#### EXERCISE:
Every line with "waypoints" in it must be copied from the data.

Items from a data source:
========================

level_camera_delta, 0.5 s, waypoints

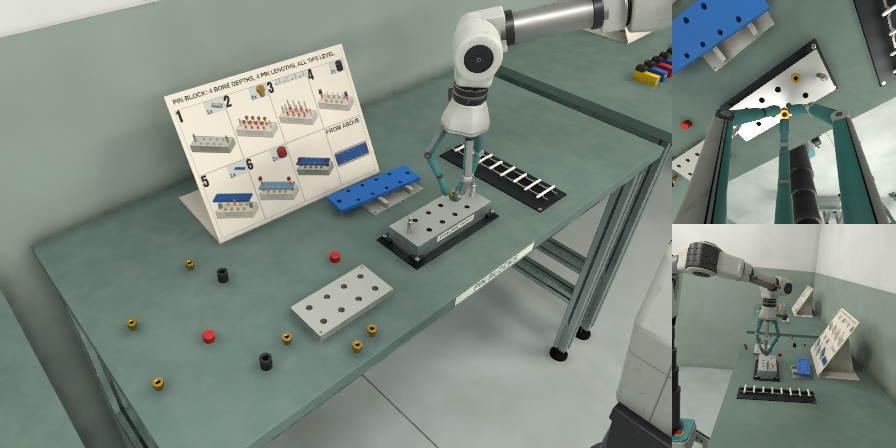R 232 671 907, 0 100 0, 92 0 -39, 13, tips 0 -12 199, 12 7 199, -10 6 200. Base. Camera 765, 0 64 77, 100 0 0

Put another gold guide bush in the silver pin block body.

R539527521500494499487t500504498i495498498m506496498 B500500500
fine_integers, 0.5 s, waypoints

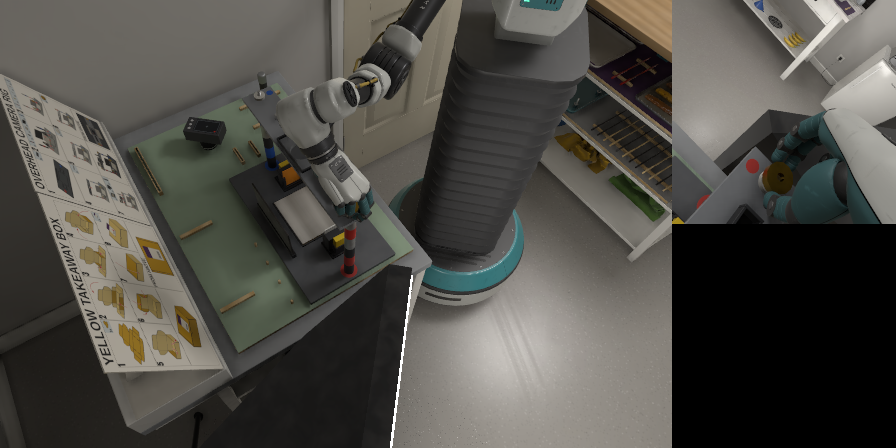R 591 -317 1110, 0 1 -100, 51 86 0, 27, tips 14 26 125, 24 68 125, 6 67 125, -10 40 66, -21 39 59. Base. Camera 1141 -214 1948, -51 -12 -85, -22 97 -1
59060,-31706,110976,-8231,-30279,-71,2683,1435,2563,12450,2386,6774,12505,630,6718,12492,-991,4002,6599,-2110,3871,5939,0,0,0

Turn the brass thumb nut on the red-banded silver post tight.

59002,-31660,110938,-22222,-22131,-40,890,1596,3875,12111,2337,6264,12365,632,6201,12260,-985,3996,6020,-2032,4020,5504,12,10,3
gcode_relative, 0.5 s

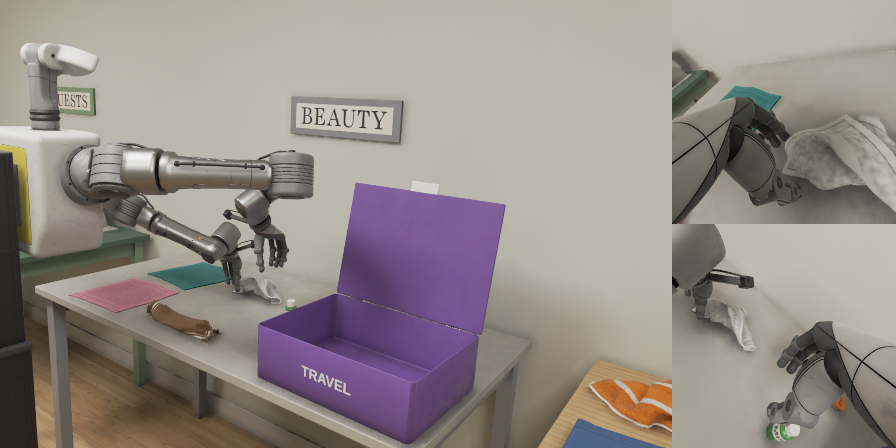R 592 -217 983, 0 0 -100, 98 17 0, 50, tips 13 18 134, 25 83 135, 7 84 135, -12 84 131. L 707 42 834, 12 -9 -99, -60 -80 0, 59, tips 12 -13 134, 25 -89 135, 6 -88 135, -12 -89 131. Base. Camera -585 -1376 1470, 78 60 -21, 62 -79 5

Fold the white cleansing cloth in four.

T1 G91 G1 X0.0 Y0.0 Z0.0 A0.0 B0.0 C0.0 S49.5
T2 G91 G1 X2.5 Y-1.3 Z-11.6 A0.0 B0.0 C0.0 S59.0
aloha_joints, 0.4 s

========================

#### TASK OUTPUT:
level_camera_delta, 0.5 s, waypoints
fine_integers, 0.5 s, waypoints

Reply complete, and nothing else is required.